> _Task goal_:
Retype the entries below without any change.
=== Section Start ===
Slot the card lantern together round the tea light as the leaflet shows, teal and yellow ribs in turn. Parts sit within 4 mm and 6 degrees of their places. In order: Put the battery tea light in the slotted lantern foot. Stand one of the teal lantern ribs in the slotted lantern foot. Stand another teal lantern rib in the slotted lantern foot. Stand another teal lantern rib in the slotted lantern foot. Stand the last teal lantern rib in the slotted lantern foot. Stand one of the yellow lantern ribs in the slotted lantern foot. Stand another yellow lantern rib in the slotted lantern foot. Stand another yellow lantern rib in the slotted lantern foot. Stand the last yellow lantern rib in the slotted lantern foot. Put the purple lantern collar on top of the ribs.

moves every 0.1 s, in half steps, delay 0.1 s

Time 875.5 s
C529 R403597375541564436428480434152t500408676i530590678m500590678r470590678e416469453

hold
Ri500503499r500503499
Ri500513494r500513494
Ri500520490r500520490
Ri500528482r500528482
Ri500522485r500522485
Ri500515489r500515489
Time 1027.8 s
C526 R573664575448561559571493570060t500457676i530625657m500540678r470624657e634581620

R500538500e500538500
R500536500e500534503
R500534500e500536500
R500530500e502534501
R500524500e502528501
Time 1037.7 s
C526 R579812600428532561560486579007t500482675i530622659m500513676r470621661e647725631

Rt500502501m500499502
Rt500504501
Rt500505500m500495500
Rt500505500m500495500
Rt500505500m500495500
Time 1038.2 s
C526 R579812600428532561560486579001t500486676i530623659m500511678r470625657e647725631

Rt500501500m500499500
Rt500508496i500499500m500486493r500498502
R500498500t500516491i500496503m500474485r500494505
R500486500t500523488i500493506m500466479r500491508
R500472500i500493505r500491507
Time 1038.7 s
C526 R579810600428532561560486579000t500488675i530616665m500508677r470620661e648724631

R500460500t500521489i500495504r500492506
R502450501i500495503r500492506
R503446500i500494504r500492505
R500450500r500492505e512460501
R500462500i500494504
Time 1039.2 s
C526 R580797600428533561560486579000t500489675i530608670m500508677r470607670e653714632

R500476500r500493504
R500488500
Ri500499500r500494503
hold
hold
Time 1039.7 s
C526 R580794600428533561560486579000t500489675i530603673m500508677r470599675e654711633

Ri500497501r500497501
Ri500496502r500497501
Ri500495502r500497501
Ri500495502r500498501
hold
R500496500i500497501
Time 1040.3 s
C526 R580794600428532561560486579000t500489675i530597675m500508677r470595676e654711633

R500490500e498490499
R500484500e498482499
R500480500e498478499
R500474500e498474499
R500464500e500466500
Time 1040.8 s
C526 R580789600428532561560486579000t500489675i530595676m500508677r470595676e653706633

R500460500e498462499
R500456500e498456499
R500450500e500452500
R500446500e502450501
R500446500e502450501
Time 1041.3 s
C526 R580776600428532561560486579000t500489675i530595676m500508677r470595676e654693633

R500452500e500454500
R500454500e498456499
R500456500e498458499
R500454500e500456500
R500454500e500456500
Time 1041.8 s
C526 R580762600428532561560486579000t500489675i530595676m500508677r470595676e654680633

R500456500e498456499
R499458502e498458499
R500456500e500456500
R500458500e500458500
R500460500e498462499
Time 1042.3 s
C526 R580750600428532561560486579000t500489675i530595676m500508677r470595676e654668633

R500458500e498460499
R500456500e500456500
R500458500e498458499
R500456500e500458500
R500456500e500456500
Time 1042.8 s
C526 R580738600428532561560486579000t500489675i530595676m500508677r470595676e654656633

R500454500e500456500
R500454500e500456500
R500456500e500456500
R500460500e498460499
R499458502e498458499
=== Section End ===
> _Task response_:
Slot the card lantern together round the tea light as the leaflet shows, teal and yellow ribs in turn. Parts sit within 4 mm and 6 degrees of their places. In order: Put the battery tea light in the slotted lantern foot. Stand one of the teal lantern ribs in the slotted lantern foot. Stand another teal lantern rib in the slotted lantern foot. Stand another teal lantern rib in the slotted lantern foot. Stand the last teal lantern rib in the slotted lantern foot. Stand one of the yellow lantern ribs in the slotted lantern foot. Stand another yellow lantern rib in the slotted lantern foot. Stand another yellow lantern rib in the slotted lantern foot. Stand the last yellow lantern rib in the slotted lantern foot. Put the purple lantern collar on top of the ribs.

moves every 0.1 s, in half steps, delay 0.1 s

Time 875.5 s
C529 R403597375541564436428480434152t500408676i530590678m500590678r470590678e416469453

hold
Ri500503499r500503499
Ri500513494r500513494
Ri500520490r500520490
Ri500528482r500528482
Ri500522485r500522485
Ri500515489r500515489
Time 1027.8 s
C526 R573664575448561559571493570060t500457676i530625657m500540678r470624657e634581620

R500538500e500538500
R500536500e500534503
R500534500e500536500
R500530500e502534501
R500524500e502528501
Time 1037.7 s
C526 R579812600428532561560486579007t500482675i530622659m500513676r470621661e647725631

Rt500502501m500499502
Rt500504501
Rt500505500m500495500
Rt500505500m500495500
Rt500505500m500495500
Time 1038.2 s
C526 R579812600428532561560486579001t500486676i530623659m500511678r470625657e647725631

Rt500501500m500499500
Rt500508496i500499500m500486493r500498502
R500498500t500516491i500496503m500474485r500494505
R500486500t500523488i500493506m500466479r500491508
R500472500i500493505r500491507
Time 1038.7 s
C526 R579810600428532561560486579000t500488675i530616665m500508677r470620661e648724631

R500460500t500521489i500495504r500492506
R502450501i500495503r500492506
R503446500i500494504r500492505
R500450500r500492505e512460501
R500462500i500494504
Time 1039.2 s
C526 R580797600428533561560486579000t500489675i530608670m500508677r470607670e653714632

R500476500r500493504
R500488500
Ri500499500r500494503
hold
hold
Time 1039.7 s
C526 R580794600428533561560486579000t500489675i530603673m500508677r470599675e654711633

Ri500497501r500497501
Ri500496502r500497501
Ri500495502r500497501
Ri500495502r500498501
hold
R500496500i500497501
Time 1040.3 s
C526 R580794600428532561560486579000t500489675i530597675m500508677r470595676e654711633

R500490500e498490499
R500484500e498482499
R500480500e498478499
R500474500e498474499
R500464500e500466500
Time 1040.8 s
C526 R580789600428532561560486579000t500489675i530595676m500508677r470595676e653706633

R500460500e498462499
R500456500e498456499
R500450500e500452500
R500446500e502450501
R500446500e502450501
Time 1041.3 s
C526 R580776600428532561560486579000t500489675i530595676m500508677r470595676e654693633

R500452500e500454500
R500454500e498456499
R500456500e498458499
R500454500e500456500
R500454500e500456500
Time 1041.8 s
C526 R580762600428532561560486579000t500489675i530595676m500508677r470595676e654680633

R500456500e498456499
R499458502e498458499
R500456500e500456500
R500458500e500458500
R500460500e498462499
Time 1042.3 s
C526 R580750600428532561560486579000t500489675i530595676m500508677r470595676e654668633

R500458500e498460499
R500456500e500456500
R500458500e498458499
R500456500e500458500
R500456500e500456500
Time 1042.8 s
C526 R580738600428532561560486579000t500489675i530595676m500508677r470595676e654656633

R500454500e500456500
R500454500e500456500
R500456500e500456500
R500460500e498460499
R499458502e498458499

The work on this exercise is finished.